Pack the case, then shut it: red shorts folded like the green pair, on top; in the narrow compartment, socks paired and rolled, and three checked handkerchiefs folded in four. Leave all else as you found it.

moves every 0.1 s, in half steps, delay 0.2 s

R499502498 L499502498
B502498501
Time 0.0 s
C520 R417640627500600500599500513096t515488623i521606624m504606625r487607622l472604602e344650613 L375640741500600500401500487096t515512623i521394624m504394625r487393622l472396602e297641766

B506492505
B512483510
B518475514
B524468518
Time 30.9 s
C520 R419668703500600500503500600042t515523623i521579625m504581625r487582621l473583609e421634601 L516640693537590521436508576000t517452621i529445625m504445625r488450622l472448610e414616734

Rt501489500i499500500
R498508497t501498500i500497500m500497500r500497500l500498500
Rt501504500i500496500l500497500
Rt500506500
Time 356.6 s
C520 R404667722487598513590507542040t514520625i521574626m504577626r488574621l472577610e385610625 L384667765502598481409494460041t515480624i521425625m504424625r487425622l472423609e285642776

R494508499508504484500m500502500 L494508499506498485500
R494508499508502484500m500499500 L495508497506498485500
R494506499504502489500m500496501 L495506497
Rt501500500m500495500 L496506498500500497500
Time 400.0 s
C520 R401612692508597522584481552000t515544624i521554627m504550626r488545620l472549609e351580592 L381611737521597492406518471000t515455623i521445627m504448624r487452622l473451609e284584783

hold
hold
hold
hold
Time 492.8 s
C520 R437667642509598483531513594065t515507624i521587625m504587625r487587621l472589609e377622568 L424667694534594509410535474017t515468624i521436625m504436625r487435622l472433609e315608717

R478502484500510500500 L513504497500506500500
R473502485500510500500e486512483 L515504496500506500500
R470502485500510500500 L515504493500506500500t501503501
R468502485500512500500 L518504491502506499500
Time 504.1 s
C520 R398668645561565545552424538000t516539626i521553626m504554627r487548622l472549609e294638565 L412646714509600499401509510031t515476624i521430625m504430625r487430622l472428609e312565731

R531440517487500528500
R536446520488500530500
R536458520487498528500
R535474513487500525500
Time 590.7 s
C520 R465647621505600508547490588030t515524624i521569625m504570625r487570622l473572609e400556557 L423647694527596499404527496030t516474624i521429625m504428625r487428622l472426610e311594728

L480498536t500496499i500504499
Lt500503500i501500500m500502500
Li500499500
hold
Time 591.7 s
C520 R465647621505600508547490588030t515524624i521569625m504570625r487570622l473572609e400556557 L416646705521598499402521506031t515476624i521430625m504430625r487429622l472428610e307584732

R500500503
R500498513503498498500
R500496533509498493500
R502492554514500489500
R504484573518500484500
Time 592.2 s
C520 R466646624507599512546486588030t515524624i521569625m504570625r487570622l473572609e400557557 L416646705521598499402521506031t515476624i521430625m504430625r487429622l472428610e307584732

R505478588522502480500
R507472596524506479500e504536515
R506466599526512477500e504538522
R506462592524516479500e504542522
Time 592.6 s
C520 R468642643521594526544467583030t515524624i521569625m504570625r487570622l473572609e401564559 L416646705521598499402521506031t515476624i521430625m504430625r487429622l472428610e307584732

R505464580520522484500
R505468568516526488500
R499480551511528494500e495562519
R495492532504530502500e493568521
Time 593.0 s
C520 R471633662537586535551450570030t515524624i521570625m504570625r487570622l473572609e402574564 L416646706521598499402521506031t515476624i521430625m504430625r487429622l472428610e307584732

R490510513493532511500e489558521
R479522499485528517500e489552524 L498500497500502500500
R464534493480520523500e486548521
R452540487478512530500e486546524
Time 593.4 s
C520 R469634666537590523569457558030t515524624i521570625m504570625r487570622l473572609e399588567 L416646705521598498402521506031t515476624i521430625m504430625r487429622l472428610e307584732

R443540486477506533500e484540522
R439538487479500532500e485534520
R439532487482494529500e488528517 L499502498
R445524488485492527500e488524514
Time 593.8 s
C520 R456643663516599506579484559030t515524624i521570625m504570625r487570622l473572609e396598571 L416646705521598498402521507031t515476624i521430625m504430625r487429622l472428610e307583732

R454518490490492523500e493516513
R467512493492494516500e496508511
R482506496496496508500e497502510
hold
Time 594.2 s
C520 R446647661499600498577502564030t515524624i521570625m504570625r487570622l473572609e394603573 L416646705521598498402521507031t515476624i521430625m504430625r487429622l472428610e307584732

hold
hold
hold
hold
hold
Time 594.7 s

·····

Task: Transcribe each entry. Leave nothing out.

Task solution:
Pack the case, then shut it: red shorts folded like the green pair, on top; in the narrow compartment, socks paired and rolled, and three checked handkerchiefs folded in four. Leave all else as you found it.

moves every 0.1 s, in half steps, delay 0.2 s

R499502498 L499502498
B502498501
Time 0.0 s
C520 R417640627500600500599500513096t515488623i521606624m504606625r487607622l472604602e344650613 L375640741500600500401500487096t515512623i521394624m504394625r487393622l472396602e297641766

B506492505
B512483510
B518475514
B524468518
Time 30.9 s
C520 R419668703500600500503500600042t515523623i521579625m504581625r487582621l473583609e421634601 L516640693537590521436508576000t517452621i529445625m504445625r488450622l472448610e414616734

Rt501489500i499500500
R498508497t501498500i500497500m500497500r500497500l500498500
Rt501504500i500496500l500497500
Rt500506500
Time 356.6 s
C520 R404667722487598513590507542040t514520625i521574626m504577626r488574621l472577610e385610625 L384667765502598481409494460041t515480624i521425625m504424625r487425622l472423609e285642776

R494508499508504484500m500502500 L494508499506498485500
R494508499508502484500m500499500 L495508497506498485500
R494506499504502489500m500496501 L495506497
Rt501500500m500495500 L496506498500500497500
Time 400.0 s
C520 R401612692508597522584481552000t515544624i521554627m504550626r488545620l472549609e351580592 L381611737521597492406518471000t515455623i521445627m504448624r487452622l473451609e284584783

hold
hold
hold
hold
Time 492.8 s
C520 R437667642509598483531513594065t515507624i521587625m504587625r487587621l472589609e377622568 L424667694534594509410535474017t515468624i521436625m504436625r487435622l472433609e315608717

R478502484500510500500 L513504497500506500500
R473502485500510500500e486512483 L515504496500506500500
R470502485500510500500 L515504493500506500500t501503501
R468502485500512500500 L518504491502506499500
Time 504.1 s
C520 R398668645561565545552424538000t516539626i521553626m504554627r487548622l472549609e294638565 L412646714509600499401509510031t515476624i521430625m504430625r487430622l472428609e312565731

R531440517487500528500
R536446520488500530500
R536458520487498528500
R535474513487500525500
Time 590.7 s
C520 R465647621505600508547490588030t515524624i521569625m504570625r487570622l473572609e400556557 L423647694527596499404527496030t516474624i521429625m504428625r487428622l472426610e311594728

L480498536t500496499i500504499
Lt500503500i501500500m500502500
Li500499500
hold
Time 591.7 s
C520 R465647621505600508547490588030t515524624i521569625m504570625r487570622l473572609e400556557 L416646705521598499402521506031t515476624i521430625m504430625r487429622l472428610e307584732

R500500503
R500498513503498498500
R500496533509498493500
R502492554514500489500
R504484573518500484500
Time 592.2 s
C520 R466646624507599512546486588030t515524624i521569625m504570625r487570622l473572609e400557557 L416646705521598499402521506031t515476624i521430625m504430625r487429622l472428610e307584732

R505478588522502480500
R507472596524506479500e504536515
R506466599526512477500e504538522
R506462592524516479500e504542522
Time 592.6 s
C520 R468642643521594526544467583030t515524624i521569625m504570625r487570622l473572609e401564559 L416646705521598499402521506031t515476624i521430625m504430625r487429622l472428610e307584732

R505464580520522484500
R505468568516526488500
R499480551511528494500e495562519
R495492532504530502500e493568521
Time 593.0 s
C520 R471633662537586535551450570030t515524624i521570625m504570625r487570622l473572609e402574564 L416646706521598499402521506031t515476624i521430625m504430625r487429622l472428610e307584732

R490510513493532511500e489558521
R479522499485528517500e489552524 L498500497500502500500
R464534493480520523500e486548521
R452540487478512530500e486546524
Time 593.4 s
C520 R469634666537590523569457558030t515524624i521570625m504570625r487570622l473572609e399588567 L416646705521598498402521506031t515476624i521430625m504430625r487429622l472428610e307584732

R443540486477506533500e484540522
R439538487479500532500e485534520
R439532487482494529500e488528517 L499502498
R445524488485492527500e488524514
Time 593.8 s
C520 R456643663516599506579484559030t515524624i521570625m504570625r487570622l473572609e396598571 L416646705521598498402521507031t515476624i521430625m504430625r487429622l472428610e307583732

R454518490490492523500e493516513
R467512493492494516500e496508511
R482506496496496508500e497502510
hold
Time 594.2 s
C520 R446647661499600498577502564030t515524624i521570625m504570625r487570622l473572609e394603573 L416646705521598498402521507031t515476624i521430625m504430625r487429622l472428610e307584732

hold
hold
hold
hold
hold
Time 594.7 s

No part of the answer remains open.